2. DUTIES OF XXXXXXXX.
(a) EMPLOYMENT TERM. Except as provided otherwise herein, during the
Employment Term Xxxxxxxx agrees to continue to serve as an employee of Coherent
and as a member of the board of directors of Coherent, subject to his re-
election as a director by Coherent's shareholders. During the Employment Term,
Xxxxxxxx'x compensation and other benefits shall be as provided in Section 3(a).
(b) CONSULTING TERM. Except as otherwise provided herein, during the
Consulting Term, Xxxxxxxx agrees to perform services as a consultant to Coherent
as is reasonably requested
73
by Coherent, and to continue to serve as a member of the board of directors of
Coherent subject to his re-election as a director by Coherent's shareholders.
Xxxxxxxx and Coherent both agree and acknowledge that there shall be no minimum
fees or hours during the Consulting Term and that all scheduling and payments of
fees will be made through the offices of Coherent's Chief Financial Officer.
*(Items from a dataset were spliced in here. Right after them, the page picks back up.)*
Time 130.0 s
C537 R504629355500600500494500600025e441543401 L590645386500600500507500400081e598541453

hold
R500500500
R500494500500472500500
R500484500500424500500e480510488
Nothing in this Agreement shall in any way be construed to constitute Xxxxxxxx
as an agent, employee or representative of Coherent during the Consulting Term,
and Xxxxxxxx shall perform all services hereunder during the Consulting Term as
an independent contractor. Xxxxxxxx acknowledges and agrees that Xxxxxxxx is
obligated to report as income all compensation received by Gauthier pursuant to
this Agreement during the Consulting Term, and Xxxxxxxx agrees to and
acknowledges the obligation to pay all self-employment and other taxes thereon.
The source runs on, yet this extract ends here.